“Perhaps when we’re in private, then. I had no idea until I saw you in boy’s clothes how they enhance a shapely female figure. It should become the fashion – except no man in Scotland would do a scrap of work, he’d be too busy looking at the lassies.”
“Stuff and nonsense,” she said, although a distinctly feminine corner of her soul warmed to know he’d admired her, even when she was a scruffy stableboy.
He came to a halt in front of a closed door. “Here we are.”
Here they were.
The nerves that had eased during his silly, teasing conversation coagulated into a frozen ball of terror. She’d fled Appin to avoid wedding a stranger. Yet here she was in Glen Lyon in the very predicament she’d struggled so hard to evade.

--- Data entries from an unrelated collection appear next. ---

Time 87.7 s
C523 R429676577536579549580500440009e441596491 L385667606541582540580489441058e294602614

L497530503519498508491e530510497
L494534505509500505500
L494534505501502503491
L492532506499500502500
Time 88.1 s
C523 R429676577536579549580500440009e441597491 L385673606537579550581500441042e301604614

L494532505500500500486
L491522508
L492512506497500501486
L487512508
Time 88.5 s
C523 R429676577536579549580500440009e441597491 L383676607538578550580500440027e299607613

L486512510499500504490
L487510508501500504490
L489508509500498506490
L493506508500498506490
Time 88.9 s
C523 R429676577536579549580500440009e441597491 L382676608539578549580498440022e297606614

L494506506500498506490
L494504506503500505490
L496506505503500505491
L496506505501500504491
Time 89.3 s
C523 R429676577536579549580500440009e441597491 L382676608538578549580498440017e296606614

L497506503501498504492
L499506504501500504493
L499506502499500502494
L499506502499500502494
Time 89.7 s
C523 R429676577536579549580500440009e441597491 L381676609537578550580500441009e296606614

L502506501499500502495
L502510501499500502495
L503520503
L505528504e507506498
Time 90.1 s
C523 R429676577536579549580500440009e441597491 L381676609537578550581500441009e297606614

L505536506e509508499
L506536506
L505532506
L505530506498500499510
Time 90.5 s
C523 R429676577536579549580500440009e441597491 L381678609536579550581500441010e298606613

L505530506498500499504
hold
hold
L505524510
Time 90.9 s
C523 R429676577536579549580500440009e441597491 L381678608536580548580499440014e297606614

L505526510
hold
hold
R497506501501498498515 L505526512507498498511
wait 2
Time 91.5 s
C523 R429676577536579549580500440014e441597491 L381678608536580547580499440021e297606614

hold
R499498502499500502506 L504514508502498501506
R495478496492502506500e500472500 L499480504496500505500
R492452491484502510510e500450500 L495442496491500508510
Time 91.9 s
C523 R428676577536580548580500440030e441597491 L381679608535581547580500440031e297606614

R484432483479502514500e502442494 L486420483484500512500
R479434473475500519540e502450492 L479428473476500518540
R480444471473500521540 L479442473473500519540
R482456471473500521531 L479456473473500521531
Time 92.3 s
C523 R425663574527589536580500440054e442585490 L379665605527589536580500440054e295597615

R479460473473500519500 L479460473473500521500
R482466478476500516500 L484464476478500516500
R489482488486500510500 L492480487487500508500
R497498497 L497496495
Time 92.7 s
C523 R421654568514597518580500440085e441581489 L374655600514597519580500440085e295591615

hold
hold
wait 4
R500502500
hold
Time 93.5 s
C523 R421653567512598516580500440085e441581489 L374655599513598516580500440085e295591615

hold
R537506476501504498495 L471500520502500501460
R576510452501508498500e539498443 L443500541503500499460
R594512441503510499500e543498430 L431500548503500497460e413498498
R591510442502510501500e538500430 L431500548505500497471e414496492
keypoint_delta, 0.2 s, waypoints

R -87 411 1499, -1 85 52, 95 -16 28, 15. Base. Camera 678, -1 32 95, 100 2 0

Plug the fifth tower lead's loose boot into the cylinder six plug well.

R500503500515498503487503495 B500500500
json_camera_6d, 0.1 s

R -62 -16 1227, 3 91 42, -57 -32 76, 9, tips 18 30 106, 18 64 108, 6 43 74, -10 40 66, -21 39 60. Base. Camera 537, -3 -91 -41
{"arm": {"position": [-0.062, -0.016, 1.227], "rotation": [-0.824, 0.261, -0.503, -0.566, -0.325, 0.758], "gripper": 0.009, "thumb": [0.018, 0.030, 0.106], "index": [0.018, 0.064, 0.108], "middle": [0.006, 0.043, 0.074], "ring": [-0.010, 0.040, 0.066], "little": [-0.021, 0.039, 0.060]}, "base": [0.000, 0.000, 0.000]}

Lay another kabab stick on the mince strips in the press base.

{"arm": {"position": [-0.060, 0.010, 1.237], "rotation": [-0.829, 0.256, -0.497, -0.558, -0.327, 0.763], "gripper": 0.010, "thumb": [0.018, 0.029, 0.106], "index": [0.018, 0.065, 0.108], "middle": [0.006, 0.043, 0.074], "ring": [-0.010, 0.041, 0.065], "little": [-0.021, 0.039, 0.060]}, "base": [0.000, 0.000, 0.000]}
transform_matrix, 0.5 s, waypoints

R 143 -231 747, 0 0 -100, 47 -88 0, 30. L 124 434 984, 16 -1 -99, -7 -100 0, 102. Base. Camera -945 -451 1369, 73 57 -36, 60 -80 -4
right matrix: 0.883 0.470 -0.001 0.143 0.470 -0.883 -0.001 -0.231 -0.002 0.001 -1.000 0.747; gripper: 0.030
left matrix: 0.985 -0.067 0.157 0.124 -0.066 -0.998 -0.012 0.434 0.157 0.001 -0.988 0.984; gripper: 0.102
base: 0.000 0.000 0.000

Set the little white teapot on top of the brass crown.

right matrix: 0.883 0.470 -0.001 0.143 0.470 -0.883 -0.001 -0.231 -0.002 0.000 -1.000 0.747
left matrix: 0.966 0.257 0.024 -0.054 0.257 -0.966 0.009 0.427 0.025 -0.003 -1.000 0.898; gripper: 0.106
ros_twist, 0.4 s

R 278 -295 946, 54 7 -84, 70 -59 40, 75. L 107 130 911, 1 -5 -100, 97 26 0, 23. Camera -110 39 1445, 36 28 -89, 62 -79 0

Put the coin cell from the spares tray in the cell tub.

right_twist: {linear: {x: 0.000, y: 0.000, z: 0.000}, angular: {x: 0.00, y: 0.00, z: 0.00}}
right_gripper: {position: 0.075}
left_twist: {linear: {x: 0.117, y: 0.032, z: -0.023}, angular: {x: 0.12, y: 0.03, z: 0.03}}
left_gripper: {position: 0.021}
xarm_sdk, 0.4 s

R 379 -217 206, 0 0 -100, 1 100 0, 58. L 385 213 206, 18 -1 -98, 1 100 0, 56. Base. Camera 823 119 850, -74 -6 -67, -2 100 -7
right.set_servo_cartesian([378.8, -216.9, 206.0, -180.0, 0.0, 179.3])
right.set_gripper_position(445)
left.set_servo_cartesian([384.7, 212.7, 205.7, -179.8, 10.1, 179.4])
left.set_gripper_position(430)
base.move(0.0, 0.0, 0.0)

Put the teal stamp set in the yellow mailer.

Now a wedding night waited on the other side of that door. Kit might like Quentin. She might almost say she trusted Quentin – which felt like a huge concession. But nonetheless she stood on the brink of giving herself to a man, and she was so scared, she was trembling.
Quentin studied her with more of that perception. “You’ve suddenly gone very green around the gills.”
“I…I’m not afraid,” she said in a voice that vibrated with dread.
“No, I can see that,” he said dryly. “Now hold tight.”
“What…” As he swung her up into his arms, she squeaked with shock. “What on earth are you doing?”
“Carrying my lovely bride over the threshold.”
She went stiff in his arms, as she fought the urge to curl into his body. He was so deliciously warm, and she felt as if she’d been cold since her father died. “Put me down.”
His grip tightened. “Don’t you like it?”
“You’re acting like this is a real marriage, yet you must know that there’s nobody to see.”
His smile was gentle. “It felt like a real marriage when Reverend Kinney heard our vows.”
“You know what I mean,” she said uncomfortably.
“I do. But that doesn’t mean I like it. Now put your arm around my neck so I don’t drop you. It’s the first time I’ve carried a stableboy. I mightn’t have the knack.”
Despite everything, a choked giggle rose. “You’re a lunatic.”
“Undoubtedly.”
He jiggled her briefly as he opened the door, then he strode into a candlelit sitting room. The space might have looked dauntingly masculine if it hadn’t been decorated with vases of Christmas greenery and flowers from Hamish’s heated greenhouses.
“Someone’s been busy.” Quentin sounded surprised. “This isn’t how it looked when I left it.”
“It’s lovely,” Kit said, gazing around in wonder. She was so touched by the efforts everyone had made. Touched and guilty. The clansfolk acted as if this cobbled-together match with Quentin was grounded in true love. “But everyone adores you.”
Including me.
“I think they’re rather fond of you, too. Shall we investigate the bedroom?”
>
“Perhaps later,” she muttered.
His laugh held more of that breathtaking fondness. “Courage, young Kit. I promise you’ll survive to tell the tale.”
Kit wasn’t convinced, so she took issue with one thing she was sure of. “I’m not that much younger than you are.”
“No. That’s true.”
“You can put me down now, you know,” she insisted, because the longer she stayed in his arms, the more she liked it.